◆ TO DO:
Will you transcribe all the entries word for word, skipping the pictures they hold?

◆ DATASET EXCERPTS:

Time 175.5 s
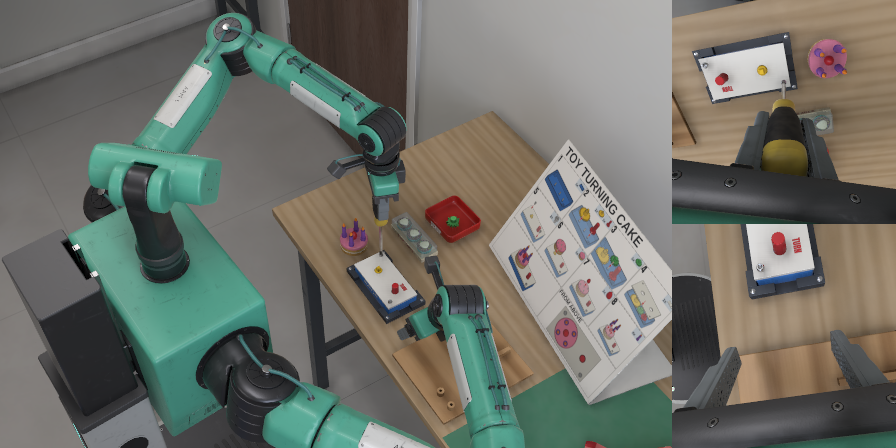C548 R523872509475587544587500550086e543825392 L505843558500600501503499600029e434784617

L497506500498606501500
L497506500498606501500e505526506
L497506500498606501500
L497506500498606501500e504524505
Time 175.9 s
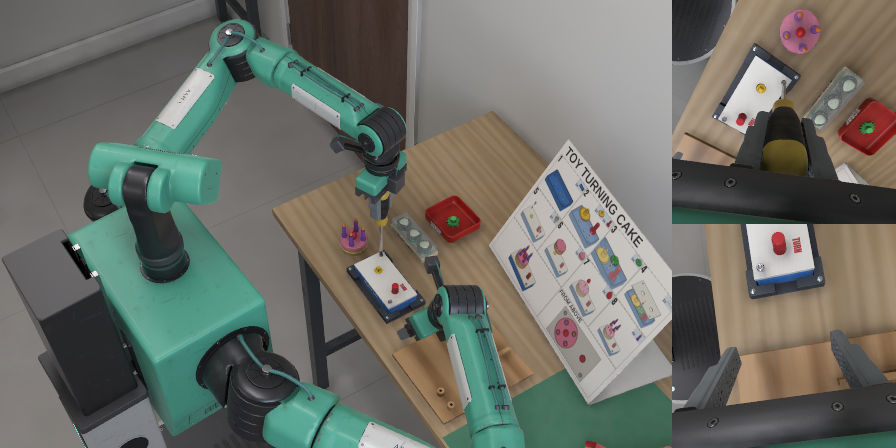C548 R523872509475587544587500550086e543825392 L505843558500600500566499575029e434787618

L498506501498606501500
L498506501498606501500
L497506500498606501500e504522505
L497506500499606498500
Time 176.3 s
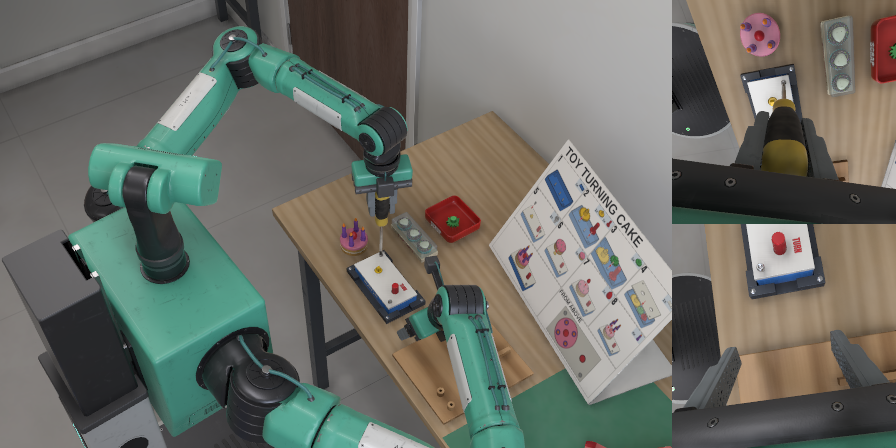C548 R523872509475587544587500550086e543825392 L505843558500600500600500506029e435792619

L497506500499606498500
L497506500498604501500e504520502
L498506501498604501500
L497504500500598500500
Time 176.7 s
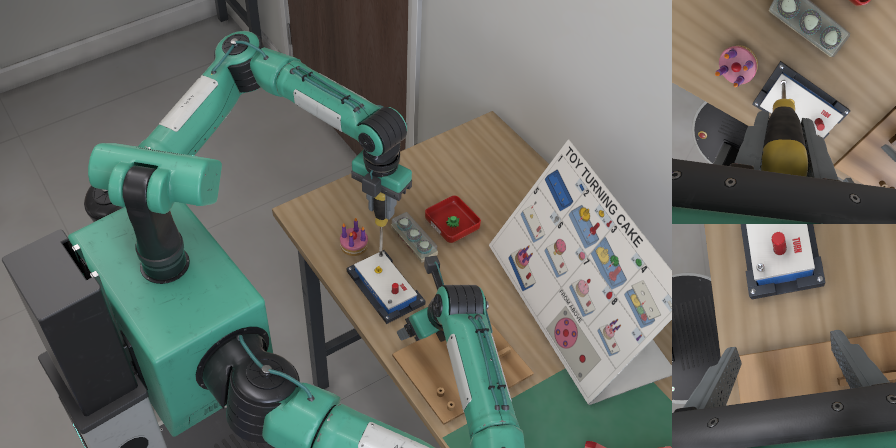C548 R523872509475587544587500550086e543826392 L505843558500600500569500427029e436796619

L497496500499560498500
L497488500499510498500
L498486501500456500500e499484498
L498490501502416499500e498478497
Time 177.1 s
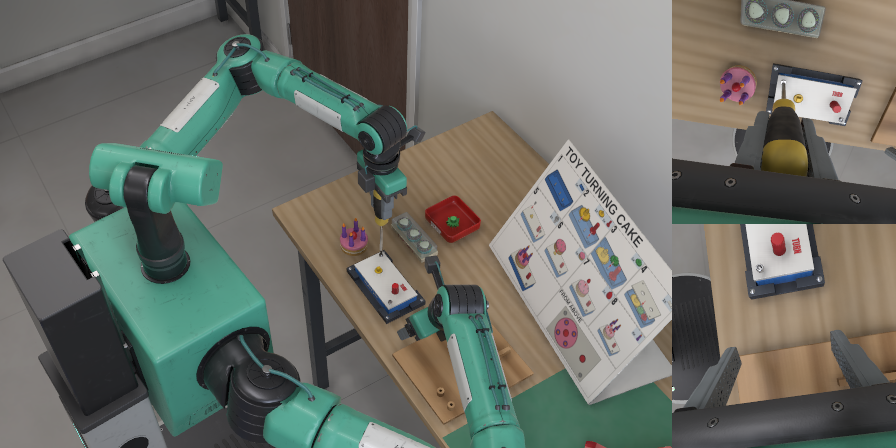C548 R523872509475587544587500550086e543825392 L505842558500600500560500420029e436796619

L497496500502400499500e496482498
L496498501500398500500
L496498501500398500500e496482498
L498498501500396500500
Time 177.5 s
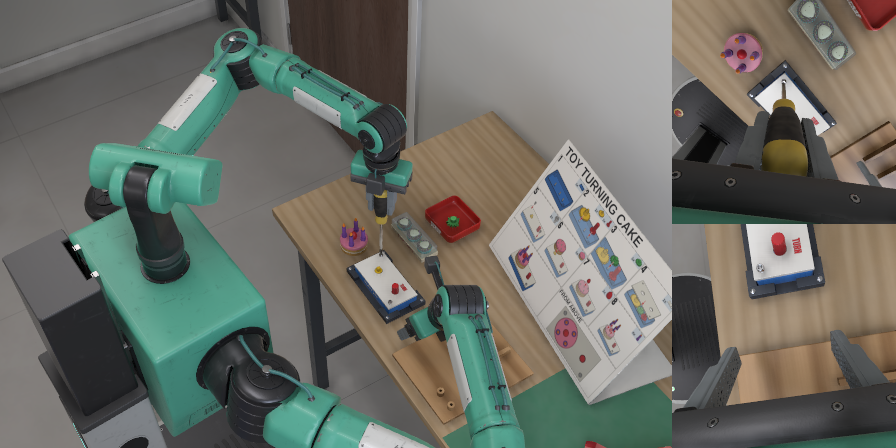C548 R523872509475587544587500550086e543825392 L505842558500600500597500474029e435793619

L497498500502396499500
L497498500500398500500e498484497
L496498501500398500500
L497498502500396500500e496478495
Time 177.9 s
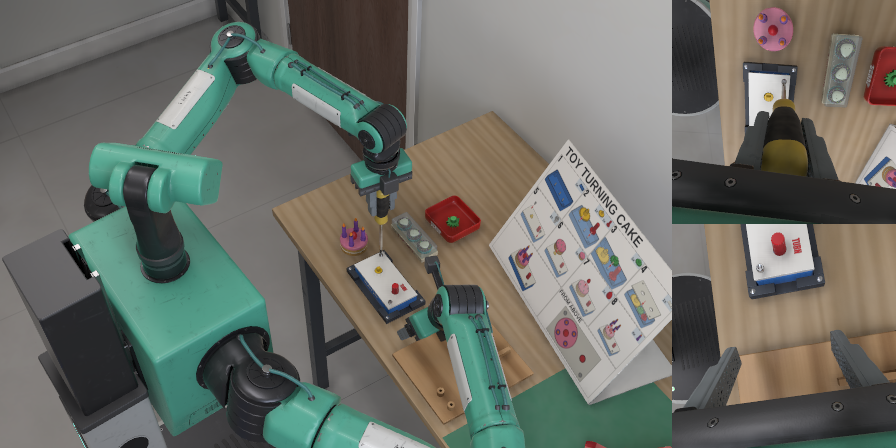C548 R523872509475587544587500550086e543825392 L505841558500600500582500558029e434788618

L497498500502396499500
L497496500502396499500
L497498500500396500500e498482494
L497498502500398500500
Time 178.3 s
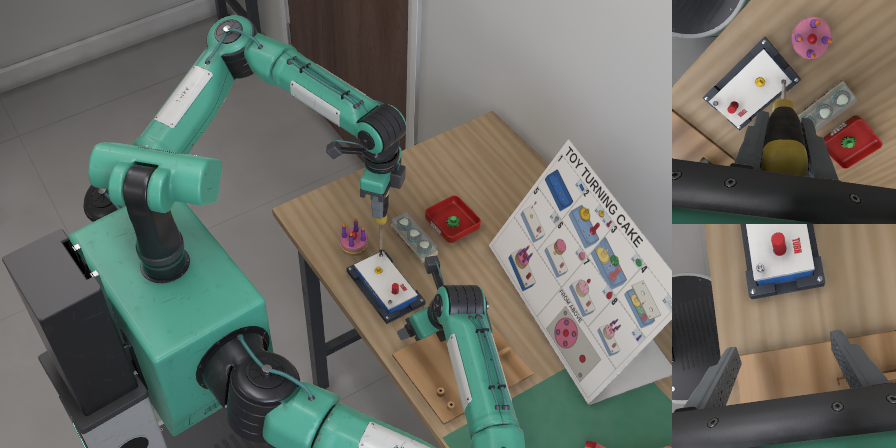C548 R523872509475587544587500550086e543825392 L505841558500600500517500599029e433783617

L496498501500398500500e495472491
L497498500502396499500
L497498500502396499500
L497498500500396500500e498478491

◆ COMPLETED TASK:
Time 175.5 s
C548 R523872509475587544587500550086e543825392 L505843558500600501503499600029e434784617

L497506500498606501500
L497506500498606501500e505526506
L497506500498606501500
L497506500498606501500e504524505
Time 175.9 s
C548 R523872509475587544587500550086e543825392 L505843558500600500566499575029e434787618

L498506501498606501500
L498506501498606501500
L497506500498606501500e504522505
L497506500499606498500
Time 176.3 s
C548 R523872509475587544587500550086e543825392 L505843558500600500600500506029e435792619

L497506500499606498500
L497506500498604501500e504520502
L498506501498604501500
L497504500500598500500
Time 176.7 s
C548 R523872509475587544587500550086e543826392 L505843558500600500569500427029e436796619

L497496500499560498500
L497488500499510498500
L498486501500456500500e499484498
L498490501502416499500e498478497
Time 177.1 s
C548 R523872509475587544587500550086e543825392 L505842558500600500560500420029e436796619

L497496500502400499500e496482498
L496498501500398500500
L496498501500398500500e496482498
L498498501500396500500
Time 177.5 s
C548 R523872509475587544587500550086e543825392 L505842558500600500597500474029e435793619

L497498500502396499500
L497498500500398500500e498484497
L496498501500398500500
L497498502500396500500e496478495
Time 177.9 s
C548 R523872509475587544587500550086e543825392 L505841558500600500582500558029e434788618

L497498500502396499500
L497496500502396499500
L497498500500396500500e498482494
L497498502500398500500
Time 178.3 s
C548 R523872509475587544587500550086e543825392 L505841558500600500517500599029e433783617

L496498501500398500500e495472491
L497498500502396499500
L497498500502396499500
L497498500500396500500e498478491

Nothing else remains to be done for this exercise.